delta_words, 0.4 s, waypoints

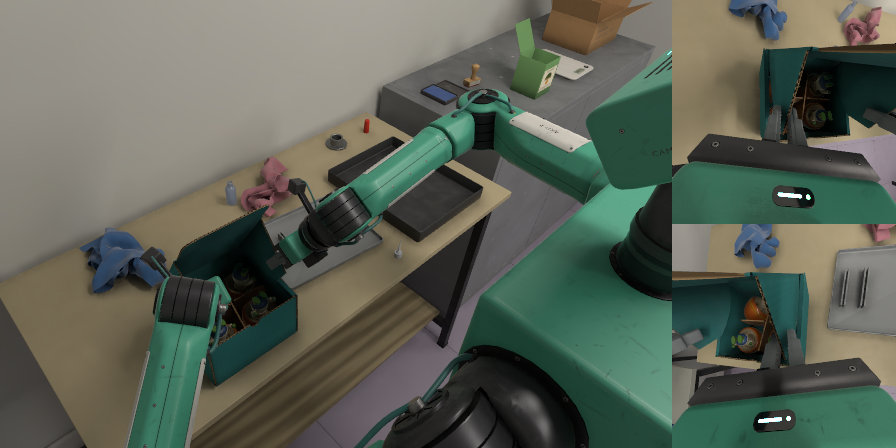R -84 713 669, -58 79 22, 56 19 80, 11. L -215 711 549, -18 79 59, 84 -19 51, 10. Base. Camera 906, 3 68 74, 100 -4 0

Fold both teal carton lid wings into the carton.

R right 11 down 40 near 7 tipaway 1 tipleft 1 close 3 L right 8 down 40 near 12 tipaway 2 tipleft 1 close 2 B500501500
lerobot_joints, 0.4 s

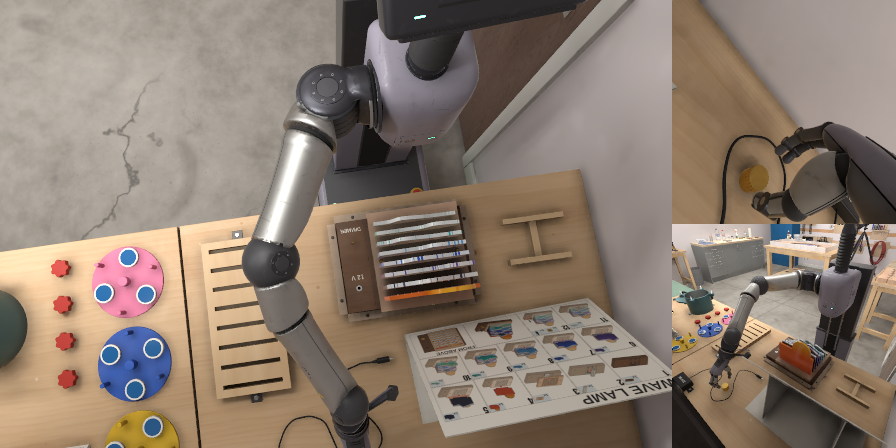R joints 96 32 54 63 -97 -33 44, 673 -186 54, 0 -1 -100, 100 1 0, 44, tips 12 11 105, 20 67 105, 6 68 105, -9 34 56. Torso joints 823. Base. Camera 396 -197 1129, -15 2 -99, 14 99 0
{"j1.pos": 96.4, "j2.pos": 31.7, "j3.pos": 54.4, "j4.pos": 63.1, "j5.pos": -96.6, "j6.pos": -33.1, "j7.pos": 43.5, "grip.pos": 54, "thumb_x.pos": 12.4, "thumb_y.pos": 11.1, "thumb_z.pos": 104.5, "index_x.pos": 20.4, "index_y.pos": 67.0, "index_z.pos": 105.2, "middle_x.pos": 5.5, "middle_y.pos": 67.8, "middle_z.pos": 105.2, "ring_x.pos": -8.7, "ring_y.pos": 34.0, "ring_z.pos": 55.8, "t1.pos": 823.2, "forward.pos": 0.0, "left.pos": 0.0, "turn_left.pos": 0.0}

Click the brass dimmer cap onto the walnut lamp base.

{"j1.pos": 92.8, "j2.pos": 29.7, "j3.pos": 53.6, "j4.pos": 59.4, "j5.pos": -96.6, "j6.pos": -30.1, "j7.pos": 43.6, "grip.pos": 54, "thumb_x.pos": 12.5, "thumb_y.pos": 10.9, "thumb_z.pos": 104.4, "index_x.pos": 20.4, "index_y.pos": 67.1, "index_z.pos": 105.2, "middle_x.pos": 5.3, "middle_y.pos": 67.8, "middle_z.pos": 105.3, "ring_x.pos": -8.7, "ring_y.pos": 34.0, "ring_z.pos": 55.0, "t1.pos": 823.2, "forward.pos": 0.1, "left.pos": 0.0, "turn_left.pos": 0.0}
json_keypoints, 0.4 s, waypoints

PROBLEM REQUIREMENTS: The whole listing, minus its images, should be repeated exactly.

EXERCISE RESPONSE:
delta_words, 0.4 s, waypoints

R -84 713 669, -58 79 22, 56 19 80, 11. L -215 711 549, -18 79 59, 84 -19 51, 10. Base. Camera 906, 3 68 74, 100 -4 0

Fold both teal carton lid wings into the carton.

R right 11 down 40 near 7 tipaway 1 tipleft 1 close 3 L right 8 down 40 near 12 tipaway 2 tipleft 1 close 2 B500501500
lerobot_joints, 0.4 s

R joints 96 32 54 63 -97 -33 44, 673 -186 54, 0 -1 -100, 100 1 0, 44, tips 12 11 105, 20 67 105, 6 68 105, -9 34 56. Torso joints 823. Base. Camera 396 -197 1129, -15 2 -99, 14 99 0
{"j1.pos": 96.4, "j2.pos": 31.7, "j3.pos": 54.4, "j4.pos": 63.1, "j5.pos": -96.6, "j6.pos": -33.1, "j7.pos": 43.5, "grip.pos": 54, "thumb_x.pos": 12.4, "thumb_y.pos": 11.1, "thumb_z.pos": 104.5, "index_x.pos": 20.4, "index_y.pos": 67.0, "index_z.pos": 105.2, "middle_x.pos": 5.5, "middle_y.pos": 67.8, "middle_z.pos": 105.2, "ring_x.pos": -8.7, "ring_y.pos": 34.0, "ring_z.pos": 55.8, "t1.pos": 823.2, "forward.pos": 0.0, "left.pos": 0.0, "turn_left.pos": 0.0}

Click the brass dimmer cap onto the walnut lamp base.

{"j1.pos": 92.8, "j2.pos": 29.7, "j3.pos": 53.6, "j4.pos": 59.4, "j5.pos": -96.6, "j6.pos": -30.1, "j7.pos": 43.6, "grip.pos": 54, "thumb_x.pos": 12.5, "thumb_y.pos": 10.9, "thumb_z.pos": 104.4, "index_x.pos": 20.4, "index_y.pos": 67.1, "index_z.pos": 105.2, "middle_x.pos": 5.3, "middle_y.pos": 67.8, "middle_z.pos": 105.3, "ring_x.pos": -8.7, "ring_y.pos": 34.0, "ring_z.pos": 55.0, "t1.pos": 823.2, "forward.pos": 0.1, "left.pos": 0.0, "turn_left.pos": 0.0}
json_keypoints, 0.4 s, waypoints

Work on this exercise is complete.